By Michael L. Moskowitz and Melissa A. Guseynov

Creditors beware: changes are afoot and attention must be paid to these changes or your rights in bankruptcy may be prejudiced. We have previously written about the practices and procedures required under Rule 3002 of the Federal Rules of Bankruptcy Procedure (“Bankruptcy Rules”). However, as of December 1, 2017, certain revisions to Bankruptcy Rule 3002 will both require secured creditors to file proofs of claim and substantially reduce the amount of time provided to creditors to file a proof of claim in Chapters 7, 12 and 13 bankruptcy cases.

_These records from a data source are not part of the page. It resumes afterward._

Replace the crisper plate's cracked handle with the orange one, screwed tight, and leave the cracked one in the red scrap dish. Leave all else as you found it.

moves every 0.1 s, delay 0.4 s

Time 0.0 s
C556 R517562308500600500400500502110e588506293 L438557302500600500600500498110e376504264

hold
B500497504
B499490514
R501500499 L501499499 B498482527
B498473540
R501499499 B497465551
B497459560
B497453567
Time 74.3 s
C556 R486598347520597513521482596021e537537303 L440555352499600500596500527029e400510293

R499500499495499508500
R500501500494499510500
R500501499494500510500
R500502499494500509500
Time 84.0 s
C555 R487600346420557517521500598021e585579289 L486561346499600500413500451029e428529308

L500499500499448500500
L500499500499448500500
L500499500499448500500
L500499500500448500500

It has long been recognized that for a secured claim to be “allowed” in bankruptcy, a creditor must file a proof of claim. In its current form, Bankruptcy Rule 3002(a) merely states that an “unsecured creditor or an equity security holder must file a proof of claim or interest …” The fact that Bankruptcy Rule 3002 does not specifically mention secured claims has resulted in conflicting case law as to whether a secured creditor must file proof of claim. As a result, the revised text of Bankruptcy Rule 3002 clarifies that a secured creditor must file a proof of claim in order for the claim to be “allowed.” However, the amended Bankruptcy Rule also provides that a secured creditor’s failure to file a proof of claim does not affect the underlying lien.